I scoop up the newspaper from the table, holding it up for her to see. “What do you call this?”

“It’s nothing! We’re fine, we are as strong a family as we’ve ever been,” she insists.

She hasn’t changed, I realize. Eight years and not one shred of remorse, or reconsideration. She holds my stare with her arms crossed over her chest, determined to simply put her foot down. Deny, deny, deny, until the world follows suit and agrees with her.

I look her in the eyes, searching for any reprieve.

“Well, then. I see I was wrong to come here,” I say, grabbing my bag from the hook and heading back towards the door. There’s a little too much bite in my voice for talking to my mother.

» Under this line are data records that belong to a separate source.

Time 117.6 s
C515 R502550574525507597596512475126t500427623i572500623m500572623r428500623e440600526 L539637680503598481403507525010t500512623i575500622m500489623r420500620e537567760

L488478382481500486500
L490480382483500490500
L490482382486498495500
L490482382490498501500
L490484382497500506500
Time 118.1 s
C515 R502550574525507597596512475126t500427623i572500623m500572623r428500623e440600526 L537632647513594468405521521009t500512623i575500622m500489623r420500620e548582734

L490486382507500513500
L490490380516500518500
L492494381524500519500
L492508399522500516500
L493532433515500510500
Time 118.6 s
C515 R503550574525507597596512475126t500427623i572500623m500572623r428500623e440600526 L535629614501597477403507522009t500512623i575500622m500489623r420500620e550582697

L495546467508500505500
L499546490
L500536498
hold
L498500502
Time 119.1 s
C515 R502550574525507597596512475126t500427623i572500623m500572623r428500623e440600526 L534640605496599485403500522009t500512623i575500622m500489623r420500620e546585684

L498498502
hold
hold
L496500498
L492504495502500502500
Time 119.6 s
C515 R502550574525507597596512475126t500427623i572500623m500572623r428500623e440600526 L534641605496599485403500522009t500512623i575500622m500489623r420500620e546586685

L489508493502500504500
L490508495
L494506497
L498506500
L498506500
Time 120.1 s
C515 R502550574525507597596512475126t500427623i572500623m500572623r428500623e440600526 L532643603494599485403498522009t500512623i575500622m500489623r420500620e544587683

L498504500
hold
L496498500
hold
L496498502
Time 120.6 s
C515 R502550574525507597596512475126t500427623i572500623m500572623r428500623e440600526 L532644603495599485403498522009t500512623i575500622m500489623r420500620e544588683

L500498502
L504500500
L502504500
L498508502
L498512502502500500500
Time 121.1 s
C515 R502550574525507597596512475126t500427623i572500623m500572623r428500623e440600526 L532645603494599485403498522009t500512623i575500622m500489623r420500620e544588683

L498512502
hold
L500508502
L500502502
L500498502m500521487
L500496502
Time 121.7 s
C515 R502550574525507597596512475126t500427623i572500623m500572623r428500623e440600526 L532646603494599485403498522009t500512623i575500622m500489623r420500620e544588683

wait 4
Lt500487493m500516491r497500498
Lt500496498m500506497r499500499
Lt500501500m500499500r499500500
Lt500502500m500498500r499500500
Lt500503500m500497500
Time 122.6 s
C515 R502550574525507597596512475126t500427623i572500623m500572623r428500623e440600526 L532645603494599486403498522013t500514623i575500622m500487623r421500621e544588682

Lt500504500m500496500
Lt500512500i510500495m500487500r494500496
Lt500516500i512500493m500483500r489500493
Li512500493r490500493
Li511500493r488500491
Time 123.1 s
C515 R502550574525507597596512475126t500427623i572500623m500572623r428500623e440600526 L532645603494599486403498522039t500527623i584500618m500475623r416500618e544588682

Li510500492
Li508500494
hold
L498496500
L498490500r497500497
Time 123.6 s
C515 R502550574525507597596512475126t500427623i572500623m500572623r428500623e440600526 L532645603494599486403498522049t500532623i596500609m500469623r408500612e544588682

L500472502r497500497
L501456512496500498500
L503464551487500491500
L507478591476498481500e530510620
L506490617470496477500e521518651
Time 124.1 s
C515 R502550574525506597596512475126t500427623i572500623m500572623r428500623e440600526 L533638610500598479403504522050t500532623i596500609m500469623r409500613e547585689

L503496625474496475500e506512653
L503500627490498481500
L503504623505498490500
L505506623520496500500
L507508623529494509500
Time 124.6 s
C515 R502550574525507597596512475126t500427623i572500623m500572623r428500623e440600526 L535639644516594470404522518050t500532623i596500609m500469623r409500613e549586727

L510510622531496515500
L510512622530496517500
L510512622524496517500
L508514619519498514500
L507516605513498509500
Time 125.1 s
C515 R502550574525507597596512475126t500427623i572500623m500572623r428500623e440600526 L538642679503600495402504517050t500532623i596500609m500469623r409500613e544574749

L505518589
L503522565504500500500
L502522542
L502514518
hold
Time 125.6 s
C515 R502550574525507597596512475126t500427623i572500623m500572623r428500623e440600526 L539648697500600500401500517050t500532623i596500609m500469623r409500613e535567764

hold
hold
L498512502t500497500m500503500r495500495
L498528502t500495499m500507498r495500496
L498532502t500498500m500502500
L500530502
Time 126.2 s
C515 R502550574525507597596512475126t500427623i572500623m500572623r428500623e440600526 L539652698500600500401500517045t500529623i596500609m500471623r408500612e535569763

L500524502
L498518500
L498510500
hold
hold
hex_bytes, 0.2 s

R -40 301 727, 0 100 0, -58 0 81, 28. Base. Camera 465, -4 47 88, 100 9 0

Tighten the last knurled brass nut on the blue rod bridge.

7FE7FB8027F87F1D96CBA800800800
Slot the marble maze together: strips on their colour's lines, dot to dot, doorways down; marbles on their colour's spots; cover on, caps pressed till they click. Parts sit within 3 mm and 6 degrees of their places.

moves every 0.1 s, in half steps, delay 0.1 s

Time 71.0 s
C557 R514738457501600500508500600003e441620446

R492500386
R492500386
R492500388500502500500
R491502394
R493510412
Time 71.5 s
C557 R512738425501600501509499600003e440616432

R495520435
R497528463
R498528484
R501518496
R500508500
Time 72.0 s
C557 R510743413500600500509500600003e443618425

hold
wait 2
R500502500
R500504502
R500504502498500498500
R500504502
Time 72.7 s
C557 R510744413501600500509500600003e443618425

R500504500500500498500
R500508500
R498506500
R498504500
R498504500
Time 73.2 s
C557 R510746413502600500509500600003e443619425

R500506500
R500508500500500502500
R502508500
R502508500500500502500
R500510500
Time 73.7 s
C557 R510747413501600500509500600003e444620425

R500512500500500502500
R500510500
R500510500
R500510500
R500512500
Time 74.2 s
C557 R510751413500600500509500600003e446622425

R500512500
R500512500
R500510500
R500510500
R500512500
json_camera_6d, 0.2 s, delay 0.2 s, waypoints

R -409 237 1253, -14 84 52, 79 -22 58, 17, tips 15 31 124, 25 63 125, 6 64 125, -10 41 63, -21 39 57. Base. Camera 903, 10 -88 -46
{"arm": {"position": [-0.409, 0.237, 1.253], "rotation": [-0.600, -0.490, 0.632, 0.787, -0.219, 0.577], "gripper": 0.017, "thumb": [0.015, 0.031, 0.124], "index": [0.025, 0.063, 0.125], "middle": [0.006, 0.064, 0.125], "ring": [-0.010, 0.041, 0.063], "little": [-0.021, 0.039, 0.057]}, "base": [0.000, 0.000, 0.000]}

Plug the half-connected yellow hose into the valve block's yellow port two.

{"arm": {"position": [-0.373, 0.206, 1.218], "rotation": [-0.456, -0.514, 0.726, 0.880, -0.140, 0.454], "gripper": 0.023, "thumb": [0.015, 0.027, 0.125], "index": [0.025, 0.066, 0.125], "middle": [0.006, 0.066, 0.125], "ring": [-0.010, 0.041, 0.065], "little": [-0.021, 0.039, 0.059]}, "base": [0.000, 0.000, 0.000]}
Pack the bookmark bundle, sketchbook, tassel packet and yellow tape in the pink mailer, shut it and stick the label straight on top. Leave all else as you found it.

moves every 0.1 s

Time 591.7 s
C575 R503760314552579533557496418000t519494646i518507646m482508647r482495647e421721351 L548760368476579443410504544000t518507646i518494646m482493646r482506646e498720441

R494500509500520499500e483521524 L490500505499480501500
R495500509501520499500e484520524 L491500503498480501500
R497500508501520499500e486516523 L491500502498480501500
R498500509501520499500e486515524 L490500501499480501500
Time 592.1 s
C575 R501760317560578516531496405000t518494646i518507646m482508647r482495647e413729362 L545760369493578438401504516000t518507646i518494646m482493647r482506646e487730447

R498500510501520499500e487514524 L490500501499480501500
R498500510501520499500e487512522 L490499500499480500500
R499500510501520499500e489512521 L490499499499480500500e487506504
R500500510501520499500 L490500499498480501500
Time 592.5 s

I can see her wince at the snarl in my words, and it pierces my chest to see that I’m hurting her. I want it to stop, but I need her to stop fighting me too.

The door slams behind me. I drop my bag on the front porch and pull the fanny pack with a tightly bundled change of clothes in it out. I’m not quite ready to leave, but giving everyone some space to process what happened seems like the best thing that I can do. And I need to give my wolf the chance to burn all the energy from these feelings off. I strip down from my wet clothes and sling the fanny pack around my chest.

I stretch into my shift, rolling my neck and twisting my body as the bones slide into place, the thick fur pushing through my skin. It only hurts for a moment, and it’s only about as bad for you as cracking your knuckles.

My paws hit the muddy ground, and I find her scent immediately. I know it well, and I recognize it for what it is now: that cinnamon and nutmeg, and under it, just her, all her, sweeter than I remember.

Even with the rain, I can pick it out better than anything else.